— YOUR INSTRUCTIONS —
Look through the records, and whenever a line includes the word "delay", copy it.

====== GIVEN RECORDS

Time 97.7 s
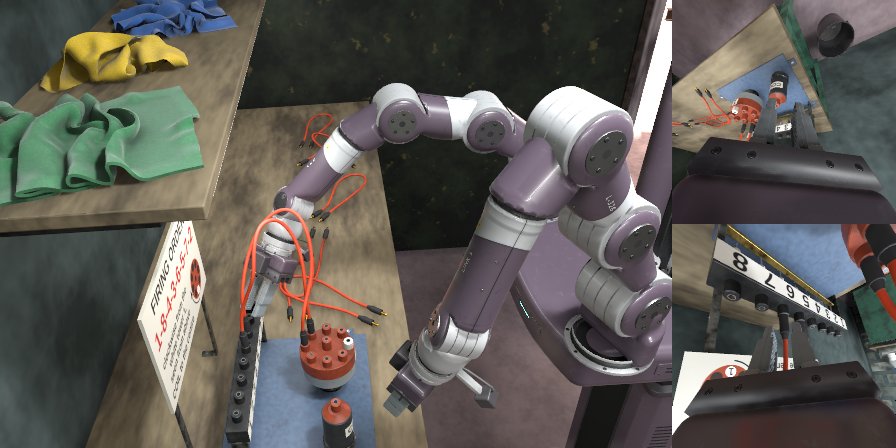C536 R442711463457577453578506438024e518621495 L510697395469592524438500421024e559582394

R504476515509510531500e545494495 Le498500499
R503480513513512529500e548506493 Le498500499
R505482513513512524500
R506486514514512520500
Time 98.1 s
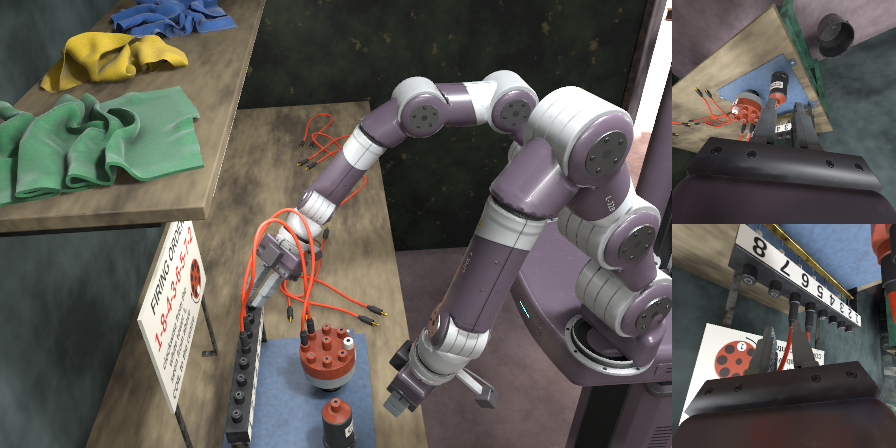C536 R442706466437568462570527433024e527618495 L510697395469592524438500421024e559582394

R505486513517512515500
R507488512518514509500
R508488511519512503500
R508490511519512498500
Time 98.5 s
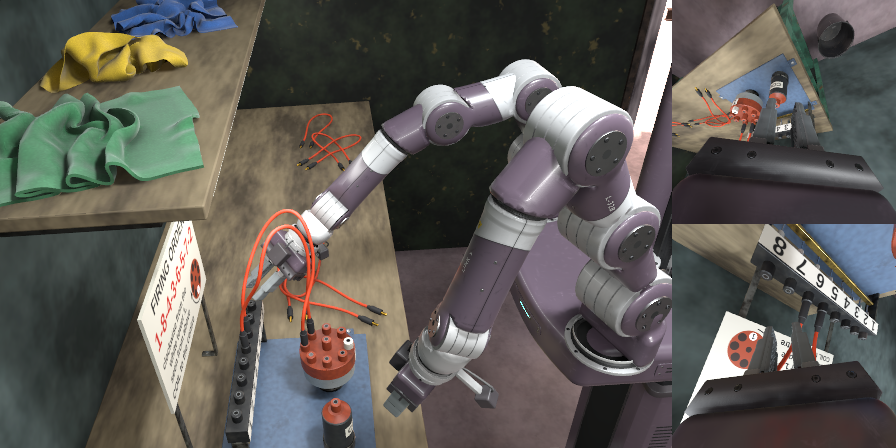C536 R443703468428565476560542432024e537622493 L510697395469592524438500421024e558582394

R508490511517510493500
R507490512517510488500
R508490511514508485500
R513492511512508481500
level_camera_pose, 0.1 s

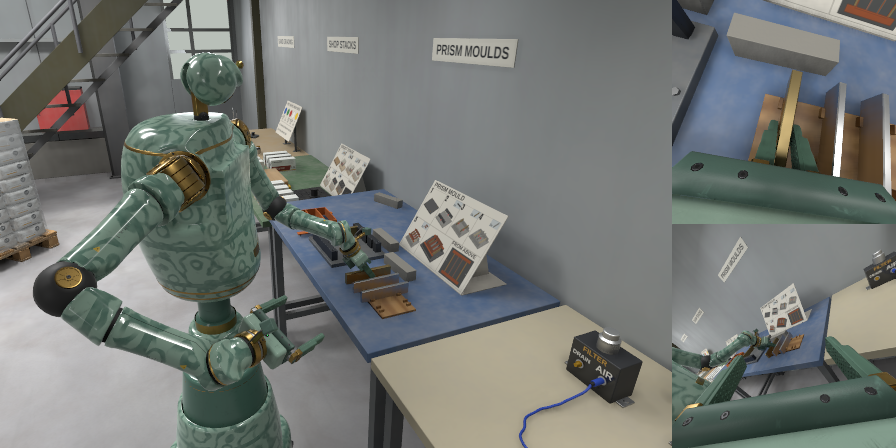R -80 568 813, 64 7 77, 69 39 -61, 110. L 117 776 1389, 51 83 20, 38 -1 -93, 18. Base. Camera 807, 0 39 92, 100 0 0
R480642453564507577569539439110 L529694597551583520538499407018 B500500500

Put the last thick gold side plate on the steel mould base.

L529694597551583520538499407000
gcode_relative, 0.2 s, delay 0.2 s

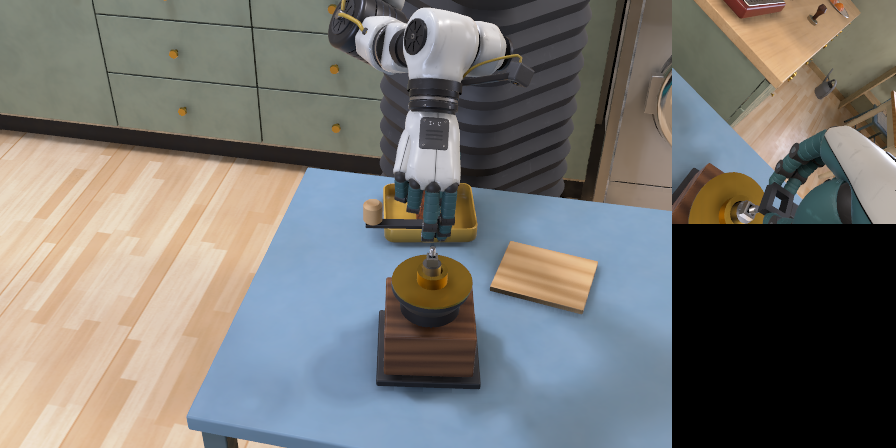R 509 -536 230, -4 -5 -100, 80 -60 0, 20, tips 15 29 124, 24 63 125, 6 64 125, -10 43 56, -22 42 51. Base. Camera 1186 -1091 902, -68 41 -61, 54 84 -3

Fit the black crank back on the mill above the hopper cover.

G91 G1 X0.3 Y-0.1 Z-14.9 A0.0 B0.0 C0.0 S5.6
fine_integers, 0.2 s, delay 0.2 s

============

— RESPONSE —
gcode_relative, 0.2 s, delay 0.2 s
fine_integers, 0.2 s, delay 0.2 s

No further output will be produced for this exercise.